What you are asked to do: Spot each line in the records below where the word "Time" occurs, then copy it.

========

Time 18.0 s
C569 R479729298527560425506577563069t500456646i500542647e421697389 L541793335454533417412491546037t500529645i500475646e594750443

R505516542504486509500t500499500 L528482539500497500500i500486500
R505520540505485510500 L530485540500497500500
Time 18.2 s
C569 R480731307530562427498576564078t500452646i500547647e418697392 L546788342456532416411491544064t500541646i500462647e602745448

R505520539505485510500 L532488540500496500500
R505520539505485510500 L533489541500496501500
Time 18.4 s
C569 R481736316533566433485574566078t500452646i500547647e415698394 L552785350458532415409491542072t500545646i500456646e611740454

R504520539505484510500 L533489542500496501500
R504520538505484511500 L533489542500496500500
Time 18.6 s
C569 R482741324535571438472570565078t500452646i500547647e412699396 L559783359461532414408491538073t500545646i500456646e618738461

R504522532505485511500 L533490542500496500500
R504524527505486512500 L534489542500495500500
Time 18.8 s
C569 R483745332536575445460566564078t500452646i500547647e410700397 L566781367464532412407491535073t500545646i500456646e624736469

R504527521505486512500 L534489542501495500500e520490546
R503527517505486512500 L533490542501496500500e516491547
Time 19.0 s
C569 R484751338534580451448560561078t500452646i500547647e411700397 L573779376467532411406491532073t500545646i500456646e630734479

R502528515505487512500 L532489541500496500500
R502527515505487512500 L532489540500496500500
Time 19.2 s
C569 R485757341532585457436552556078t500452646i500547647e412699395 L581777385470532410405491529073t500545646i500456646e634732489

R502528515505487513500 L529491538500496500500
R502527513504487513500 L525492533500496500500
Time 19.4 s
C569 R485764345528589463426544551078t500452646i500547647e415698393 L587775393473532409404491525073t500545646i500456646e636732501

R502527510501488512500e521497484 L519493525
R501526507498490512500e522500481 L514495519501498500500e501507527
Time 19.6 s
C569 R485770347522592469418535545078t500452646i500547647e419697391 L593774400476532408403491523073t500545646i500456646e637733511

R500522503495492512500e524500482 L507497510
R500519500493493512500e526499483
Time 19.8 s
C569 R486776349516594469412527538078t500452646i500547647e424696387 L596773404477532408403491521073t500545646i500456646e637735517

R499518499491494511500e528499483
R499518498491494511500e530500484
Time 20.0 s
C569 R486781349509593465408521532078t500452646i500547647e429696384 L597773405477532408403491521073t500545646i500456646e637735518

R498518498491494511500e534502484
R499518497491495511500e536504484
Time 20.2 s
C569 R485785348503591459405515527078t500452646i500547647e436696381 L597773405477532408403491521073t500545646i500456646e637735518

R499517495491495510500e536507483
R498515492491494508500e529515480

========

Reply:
Time 18.0 s
Time 18.2 s
Time 18.4 s
Time 18.6 s
Time 18.8 s
Time 19.0 s
Time 19.2 s
Time 19.4 s
Time 19.6 s
Time 19.8 s
Time 20.0 s
Time 20.2 s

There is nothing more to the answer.